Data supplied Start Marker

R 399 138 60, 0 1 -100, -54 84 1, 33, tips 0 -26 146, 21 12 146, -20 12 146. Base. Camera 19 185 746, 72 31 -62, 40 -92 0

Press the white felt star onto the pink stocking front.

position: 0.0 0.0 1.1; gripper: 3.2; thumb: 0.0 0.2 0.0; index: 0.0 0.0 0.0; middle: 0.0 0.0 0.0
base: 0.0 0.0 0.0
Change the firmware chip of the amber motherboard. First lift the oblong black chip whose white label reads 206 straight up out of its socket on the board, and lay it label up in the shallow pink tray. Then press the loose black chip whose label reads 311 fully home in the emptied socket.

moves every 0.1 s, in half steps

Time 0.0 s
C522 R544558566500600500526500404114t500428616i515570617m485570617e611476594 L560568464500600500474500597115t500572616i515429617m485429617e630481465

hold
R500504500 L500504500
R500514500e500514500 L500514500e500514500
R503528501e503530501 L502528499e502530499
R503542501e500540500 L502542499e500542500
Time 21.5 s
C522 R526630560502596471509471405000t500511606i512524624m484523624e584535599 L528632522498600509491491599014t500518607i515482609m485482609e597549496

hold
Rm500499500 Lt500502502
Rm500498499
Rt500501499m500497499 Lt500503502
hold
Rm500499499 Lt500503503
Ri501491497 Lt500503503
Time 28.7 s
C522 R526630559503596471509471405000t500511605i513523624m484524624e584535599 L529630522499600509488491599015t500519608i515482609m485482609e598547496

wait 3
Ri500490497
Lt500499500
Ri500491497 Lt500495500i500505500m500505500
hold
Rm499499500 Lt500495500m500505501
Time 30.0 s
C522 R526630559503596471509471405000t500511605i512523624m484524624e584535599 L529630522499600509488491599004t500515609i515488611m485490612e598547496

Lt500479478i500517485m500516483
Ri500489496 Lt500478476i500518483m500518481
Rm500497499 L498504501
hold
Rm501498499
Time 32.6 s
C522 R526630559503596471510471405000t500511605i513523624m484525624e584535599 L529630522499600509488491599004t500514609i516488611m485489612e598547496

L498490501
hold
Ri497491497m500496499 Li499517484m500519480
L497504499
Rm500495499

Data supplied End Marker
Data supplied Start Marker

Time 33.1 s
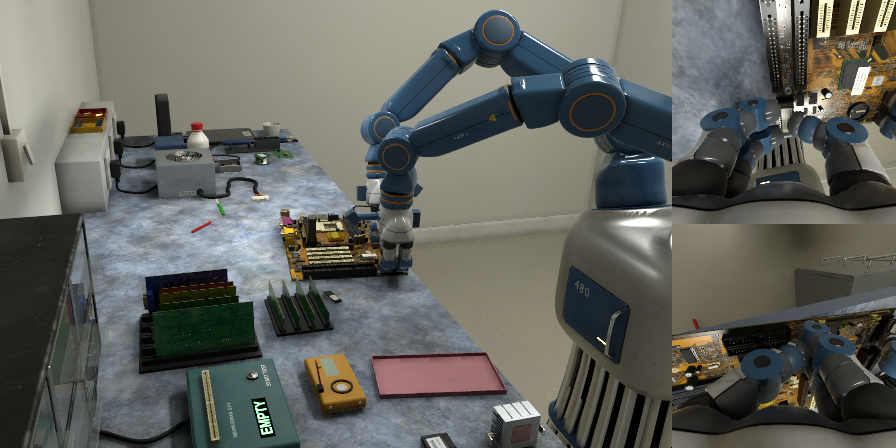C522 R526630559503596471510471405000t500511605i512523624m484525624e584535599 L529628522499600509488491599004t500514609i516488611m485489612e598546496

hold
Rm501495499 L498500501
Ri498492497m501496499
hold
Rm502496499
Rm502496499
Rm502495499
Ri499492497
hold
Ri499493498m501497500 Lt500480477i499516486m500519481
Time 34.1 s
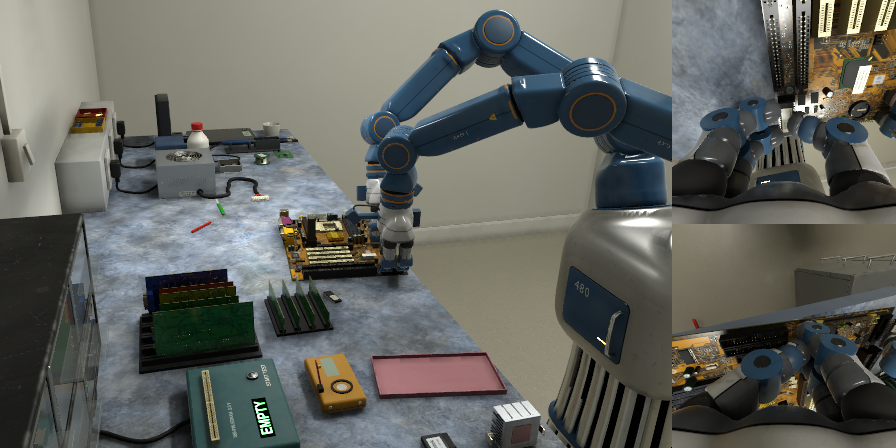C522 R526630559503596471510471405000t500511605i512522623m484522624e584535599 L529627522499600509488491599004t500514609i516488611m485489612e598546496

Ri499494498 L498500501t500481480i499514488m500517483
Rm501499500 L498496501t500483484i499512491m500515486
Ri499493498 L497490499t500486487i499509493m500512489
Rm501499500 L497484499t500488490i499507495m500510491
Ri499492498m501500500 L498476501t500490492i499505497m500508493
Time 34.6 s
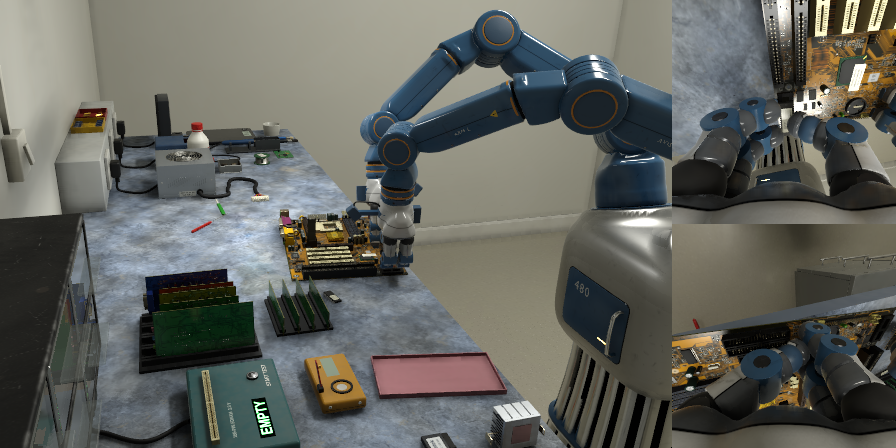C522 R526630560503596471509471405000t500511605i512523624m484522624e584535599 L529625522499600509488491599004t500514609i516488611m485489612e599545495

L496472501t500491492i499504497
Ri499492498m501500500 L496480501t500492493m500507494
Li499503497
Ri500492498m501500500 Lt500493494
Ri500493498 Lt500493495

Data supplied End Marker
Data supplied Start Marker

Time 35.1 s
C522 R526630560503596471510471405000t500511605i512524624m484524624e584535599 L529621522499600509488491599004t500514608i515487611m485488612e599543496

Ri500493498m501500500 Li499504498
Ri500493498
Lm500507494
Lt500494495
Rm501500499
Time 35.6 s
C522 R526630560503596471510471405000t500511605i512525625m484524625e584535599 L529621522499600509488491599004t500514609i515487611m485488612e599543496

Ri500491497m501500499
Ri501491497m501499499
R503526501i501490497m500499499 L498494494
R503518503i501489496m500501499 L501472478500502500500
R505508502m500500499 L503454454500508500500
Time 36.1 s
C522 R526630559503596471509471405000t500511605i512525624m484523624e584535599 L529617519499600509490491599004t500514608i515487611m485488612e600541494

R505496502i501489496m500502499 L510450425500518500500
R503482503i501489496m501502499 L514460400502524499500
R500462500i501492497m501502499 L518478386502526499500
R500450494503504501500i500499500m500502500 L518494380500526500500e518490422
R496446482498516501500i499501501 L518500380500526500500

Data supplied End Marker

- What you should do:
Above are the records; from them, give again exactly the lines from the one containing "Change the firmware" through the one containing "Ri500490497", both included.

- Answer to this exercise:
Change the firmware chip of the amber motherboard. First lift the oblong black chip whose white label reads 206 straight up out of its socket on the board, and lay it label up in the shallow pink tray. Then press the loose black chip whose label reads 311 fully home in the emptied socket.

moves every 0.1 s, in half steps

Time 0.0 s
C522 R544558566500600500526500404114t500428616i515570617m485570617e611476594 L560568464500600500474500597115t500572616i515429617m485429617e630481465

hold
R500504500 L500504500
R500514500e500514500 L500514500e500514500
R503528501e503530501 L502528499e502530499
R503542501e500540500 L502542499e500542500
Time 21.5 s
C522 R526630560502596471509471405000t500511606i512524624m484523624e584535599 L528632522498600509491491599014t500518607i515482609m485482609e597549496

hold
Rm500499500 Lt500502502
Rm500498499
Rt500501499m500497499 Lt500503502
hold
Rm500499499 Lt500503503
Ri501491497 Lt500503503
Time 28.7 s
C522 R526630559503596471509471405000t500511605i513523624m484524624e584535599 L529630522499600509488491599015t500519608i515482609m485482609e598547496

wait 3
Ri500490497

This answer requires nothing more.